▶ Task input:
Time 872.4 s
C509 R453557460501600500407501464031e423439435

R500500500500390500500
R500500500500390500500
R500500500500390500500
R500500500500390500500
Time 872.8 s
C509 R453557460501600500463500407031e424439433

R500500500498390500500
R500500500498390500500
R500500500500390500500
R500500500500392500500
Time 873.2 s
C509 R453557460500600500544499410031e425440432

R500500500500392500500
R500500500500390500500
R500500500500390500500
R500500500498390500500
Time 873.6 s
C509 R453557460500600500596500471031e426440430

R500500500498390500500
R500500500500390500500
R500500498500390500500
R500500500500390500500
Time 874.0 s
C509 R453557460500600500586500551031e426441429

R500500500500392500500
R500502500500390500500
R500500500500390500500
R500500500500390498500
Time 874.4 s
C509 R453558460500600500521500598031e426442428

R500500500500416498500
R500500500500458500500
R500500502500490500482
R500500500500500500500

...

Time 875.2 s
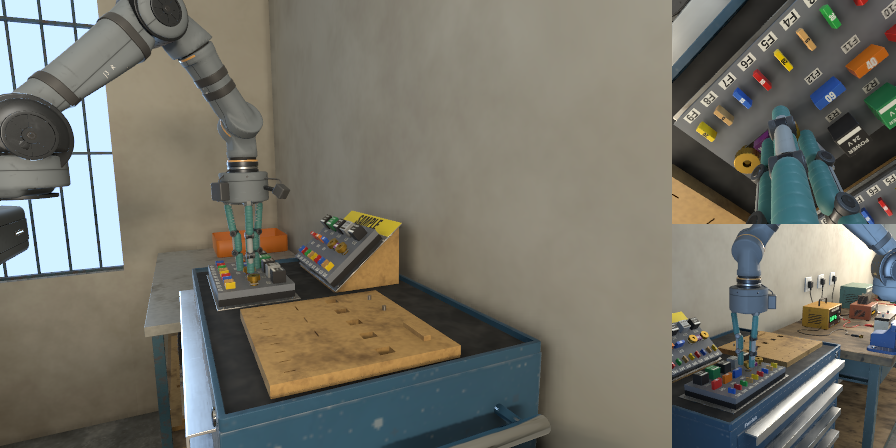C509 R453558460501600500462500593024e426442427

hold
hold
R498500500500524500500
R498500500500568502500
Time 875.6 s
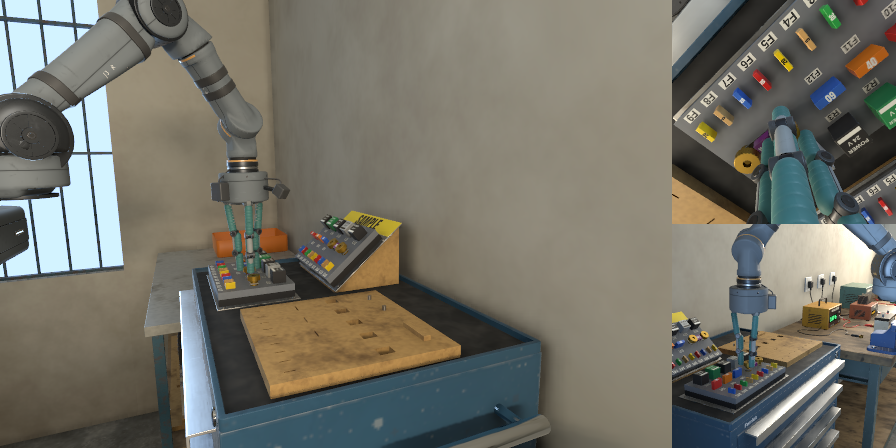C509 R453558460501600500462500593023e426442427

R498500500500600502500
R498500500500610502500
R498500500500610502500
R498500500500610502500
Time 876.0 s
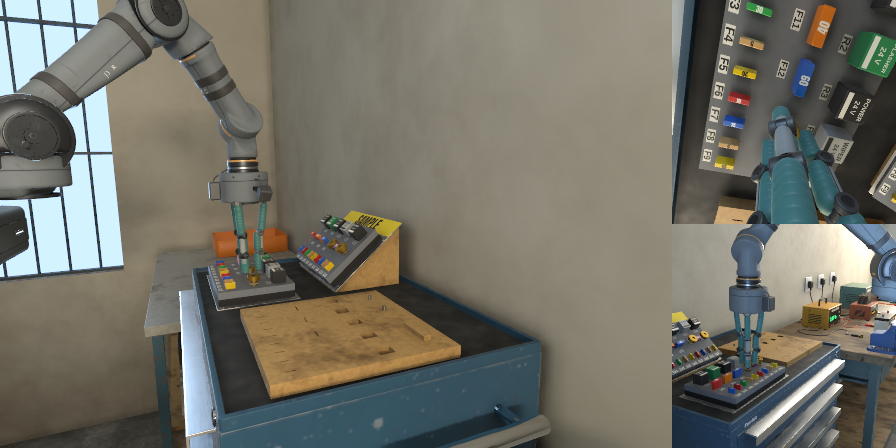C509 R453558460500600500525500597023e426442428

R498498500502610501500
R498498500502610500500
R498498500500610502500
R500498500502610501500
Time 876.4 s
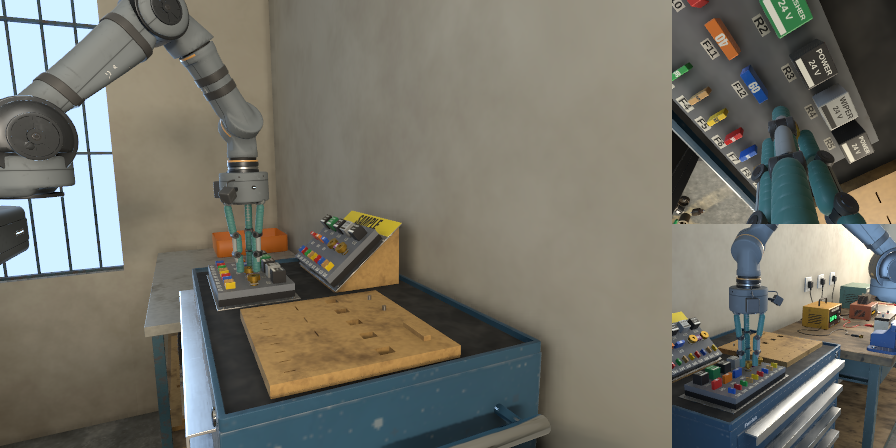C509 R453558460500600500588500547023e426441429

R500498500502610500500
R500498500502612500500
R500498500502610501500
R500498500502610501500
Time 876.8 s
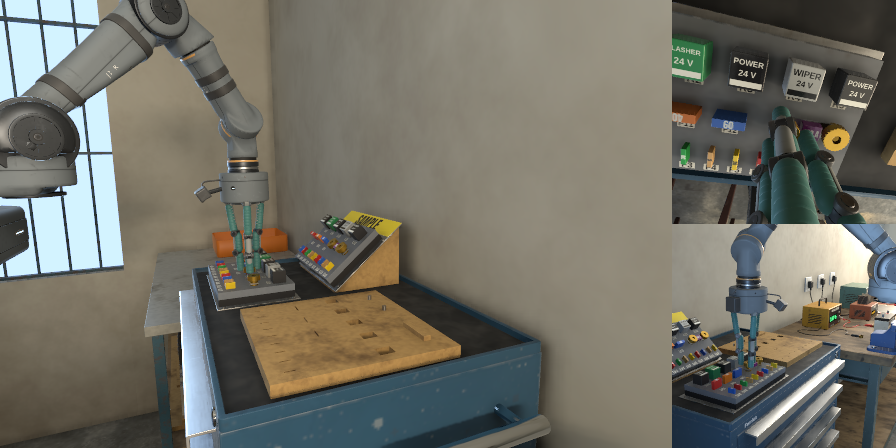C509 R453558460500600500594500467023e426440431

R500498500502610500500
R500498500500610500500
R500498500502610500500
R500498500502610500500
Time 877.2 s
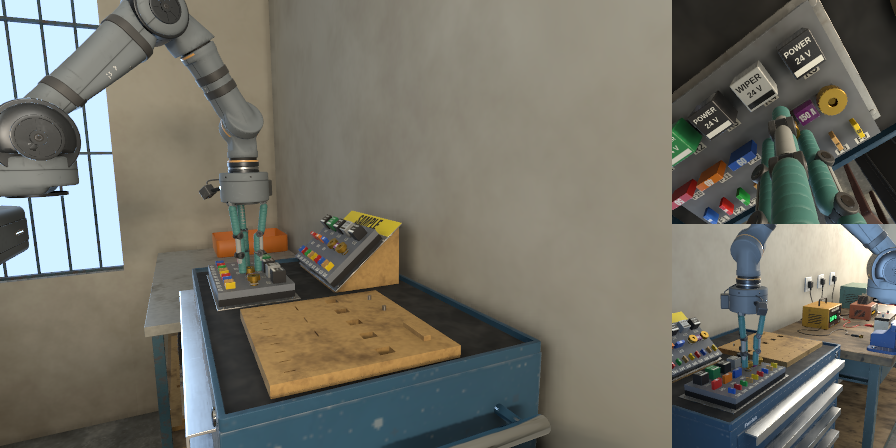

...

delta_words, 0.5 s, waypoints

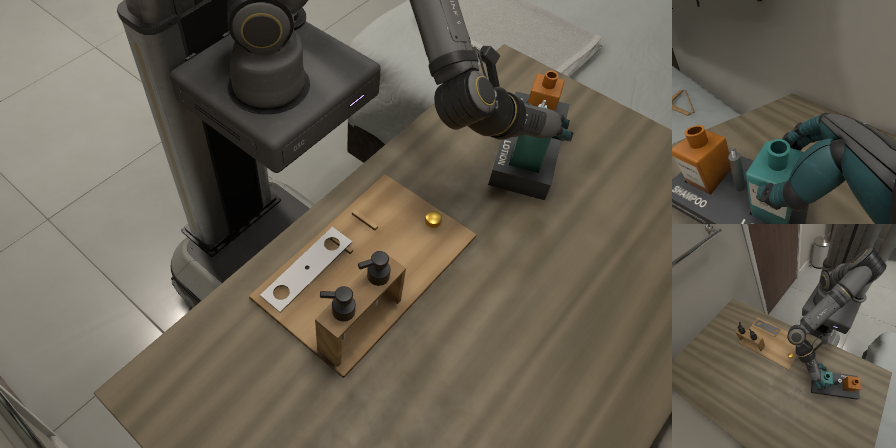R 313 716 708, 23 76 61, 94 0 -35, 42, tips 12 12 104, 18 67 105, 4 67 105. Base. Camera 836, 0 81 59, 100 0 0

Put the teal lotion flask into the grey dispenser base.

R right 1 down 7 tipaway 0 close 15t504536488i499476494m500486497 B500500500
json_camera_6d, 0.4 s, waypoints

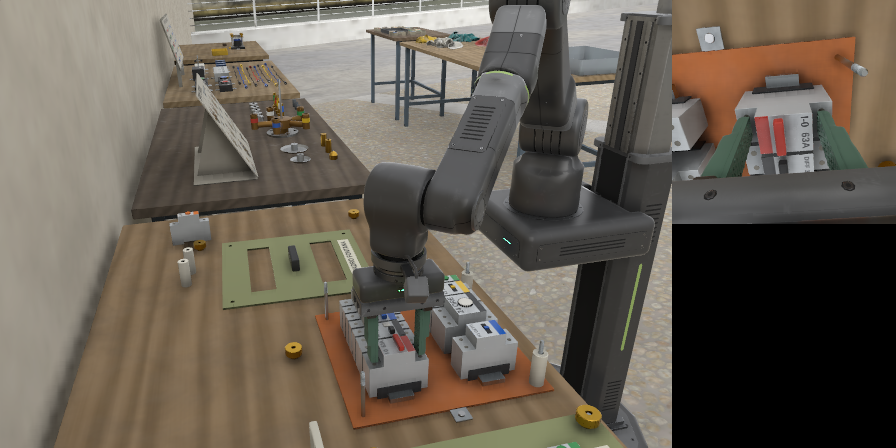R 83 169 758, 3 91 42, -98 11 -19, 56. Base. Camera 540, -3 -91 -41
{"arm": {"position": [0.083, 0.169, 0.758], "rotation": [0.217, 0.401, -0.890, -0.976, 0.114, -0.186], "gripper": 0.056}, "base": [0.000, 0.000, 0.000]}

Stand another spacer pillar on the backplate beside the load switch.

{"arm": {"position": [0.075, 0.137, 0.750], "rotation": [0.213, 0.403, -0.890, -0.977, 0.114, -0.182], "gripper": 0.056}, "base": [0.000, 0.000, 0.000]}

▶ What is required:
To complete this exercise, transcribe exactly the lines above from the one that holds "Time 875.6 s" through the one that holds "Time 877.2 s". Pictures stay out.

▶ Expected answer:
Time 875.6 s
C509 R453558460501600500462500593023e426442427

R498500500500600502500
R498500500500610502500
R498500500500610502500
R498500500500610502500
Time 876.0 s
C509 R453558460500600500525500597023e426442428

R498498500502610501500
R498498500502610500500
R498498500500610502500
R500498500502610501500
Time 876.4 s
C509 R453558460500600500588500547023e426441429

R500498500502610500500
R500498500502612500500
R500498500502610501500
R500498500502610501500
Time 876.8 s
C509 R453558460500600500594500467023e426440431

R500498500502610500500
R500498500500610500500
R500498500502610500500
R500498500502610500500
Time 877.2 s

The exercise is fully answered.